Thanks, Gilles, this is great research!
The lack of effectiveness of the pre-rendering and the negative impact of Varnish misses seem like really important discoveries, and can inform our plans for improving Media Viewer performance over time.
If 17% of image requests in Media Viewer are indeed Varnish misses, it would make sense to investigate a practical solution for this issue. We still get user feedback that some images take a long time to load, and the ~8-second average load time for the 95th percentile (1) seems to confirm that performance can be sluggish for many of our users.
Do we know what it would take to increase the expiry value in Varnish and/or increase Varnish capacity? What kind of costs would we be looking at to improve performance a notch? Is this largely a matter of getting more machines to keep more images in Varnish?

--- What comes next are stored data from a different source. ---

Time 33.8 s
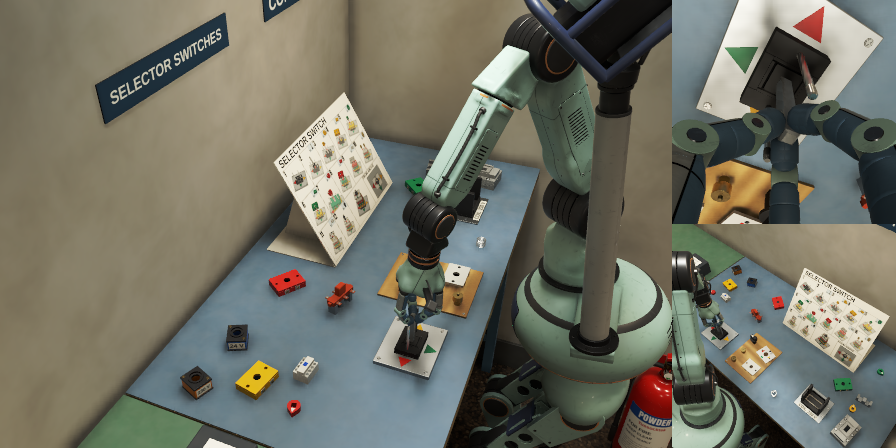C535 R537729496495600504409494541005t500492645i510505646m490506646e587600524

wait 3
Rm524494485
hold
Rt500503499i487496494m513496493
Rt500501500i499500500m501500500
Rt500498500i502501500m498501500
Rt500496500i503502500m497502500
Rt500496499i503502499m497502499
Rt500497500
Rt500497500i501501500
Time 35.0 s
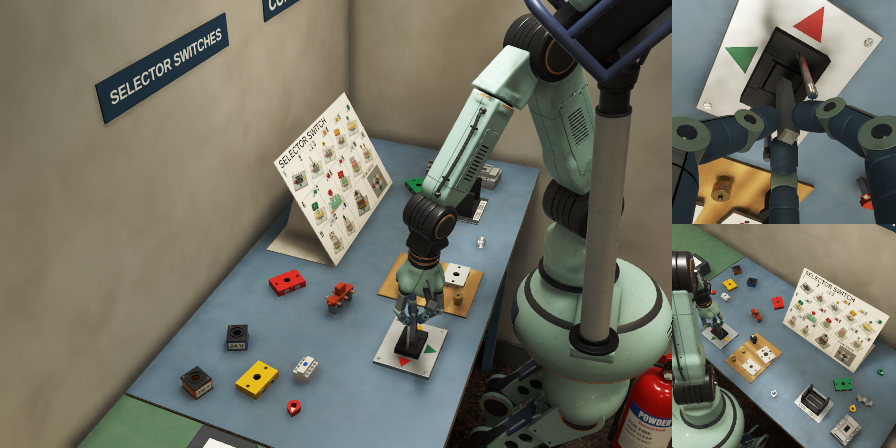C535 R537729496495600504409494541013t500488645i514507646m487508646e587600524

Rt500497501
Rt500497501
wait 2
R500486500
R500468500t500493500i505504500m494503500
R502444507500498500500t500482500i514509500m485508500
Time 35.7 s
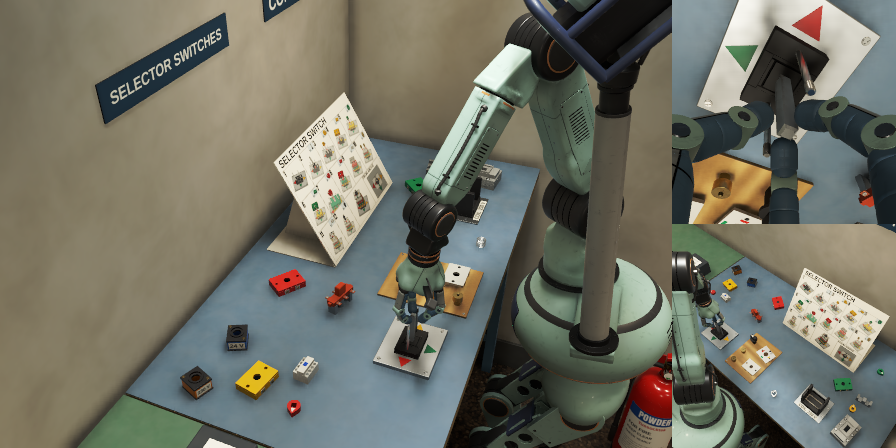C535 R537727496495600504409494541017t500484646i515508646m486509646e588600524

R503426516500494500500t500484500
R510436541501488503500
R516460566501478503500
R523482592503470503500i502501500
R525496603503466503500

As discussed, I would also be happy to reach out to our friends at Flickr to ask them how they address these issues, as a large dedicated photo sharing site -- and to see if our metrics match their own. It would be good to compare notes with them anyway, if they’re interested (we could even arrange a quick visit to their office, which is only a couple blocks from us, while you’re in town).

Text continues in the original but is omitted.